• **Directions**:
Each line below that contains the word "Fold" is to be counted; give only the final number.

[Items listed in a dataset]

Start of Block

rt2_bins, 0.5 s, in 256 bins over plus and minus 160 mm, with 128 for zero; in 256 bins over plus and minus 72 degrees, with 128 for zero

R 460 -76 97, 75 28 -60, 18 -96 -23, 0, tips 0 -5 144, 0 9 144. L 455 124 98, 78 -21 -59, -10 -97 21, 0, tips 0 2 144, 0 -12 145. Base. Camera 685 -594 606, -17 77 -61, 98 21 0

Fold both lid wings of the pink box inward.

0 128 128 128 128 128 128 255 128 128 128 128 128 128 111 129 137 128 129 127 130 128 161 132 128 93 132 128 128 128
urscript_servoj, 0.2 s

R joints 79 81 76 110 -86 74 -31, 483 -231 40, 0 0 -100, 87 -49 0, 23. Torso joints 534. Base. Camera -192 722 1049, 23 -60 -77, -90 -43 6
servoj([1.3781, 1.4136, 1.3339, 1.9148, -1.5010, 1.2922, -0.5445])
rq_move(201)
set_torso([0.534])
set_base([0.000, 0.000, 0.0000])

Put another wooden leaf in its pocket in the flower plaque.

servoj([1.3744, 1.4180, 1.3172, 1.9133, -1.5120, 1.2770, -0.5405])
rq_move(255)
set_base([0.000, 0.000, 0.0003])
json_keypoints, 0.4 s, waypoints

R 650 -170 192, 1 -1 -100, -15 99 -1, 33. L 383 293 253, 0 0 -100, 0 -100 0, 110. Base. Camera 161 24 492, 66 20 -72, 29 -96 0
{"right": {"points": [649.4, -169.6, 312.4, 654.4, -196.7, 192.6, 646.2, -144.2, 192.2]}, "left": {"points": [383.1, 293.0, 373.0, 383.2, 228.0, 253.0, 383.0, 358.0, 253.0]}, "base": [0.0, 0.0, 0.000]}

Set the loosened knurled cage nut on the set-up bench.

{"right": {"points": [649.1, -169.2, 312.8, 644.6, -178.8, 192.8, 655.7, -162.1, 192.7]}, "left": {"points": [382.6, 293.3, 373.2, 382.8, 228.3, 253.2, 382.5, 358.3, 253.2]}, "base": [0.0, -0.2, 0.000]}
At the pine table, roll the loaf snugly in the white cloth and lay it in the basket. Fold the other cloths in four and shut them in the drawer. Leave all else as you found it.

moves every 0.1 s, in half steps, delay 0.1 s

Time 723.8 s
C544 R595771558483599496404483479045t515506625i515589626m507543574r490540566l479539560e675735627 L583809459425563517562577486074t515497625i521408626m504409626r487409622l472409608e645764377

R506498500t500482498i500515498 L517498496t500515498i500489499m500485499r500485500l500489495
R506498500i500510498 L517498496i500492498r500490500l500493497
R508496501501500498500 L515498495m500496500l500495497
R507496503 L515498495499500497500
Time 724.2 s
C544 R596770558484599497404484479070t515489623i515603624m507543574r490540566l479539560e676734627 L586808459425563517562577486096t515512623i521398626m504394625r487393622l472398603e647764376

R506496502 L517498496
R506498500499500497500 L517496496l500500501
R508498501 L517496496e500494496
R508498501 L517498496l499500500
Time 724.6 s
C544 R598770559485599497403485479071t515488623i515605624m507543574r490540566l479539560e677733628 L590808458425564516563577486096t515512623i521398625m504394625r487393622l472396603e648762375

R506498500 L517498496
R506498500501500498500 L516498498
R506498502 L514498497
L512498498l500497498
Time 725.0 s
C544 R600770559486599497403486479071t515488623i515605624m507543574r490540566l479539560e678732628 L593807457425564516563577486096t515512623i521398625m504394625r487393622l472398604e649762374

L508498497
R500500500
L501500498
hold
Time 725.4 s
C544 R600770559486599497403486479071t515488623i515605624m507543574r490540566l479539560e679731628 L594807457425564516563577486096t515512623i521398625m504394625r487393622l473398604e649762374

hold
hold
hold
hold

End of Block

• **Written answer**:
2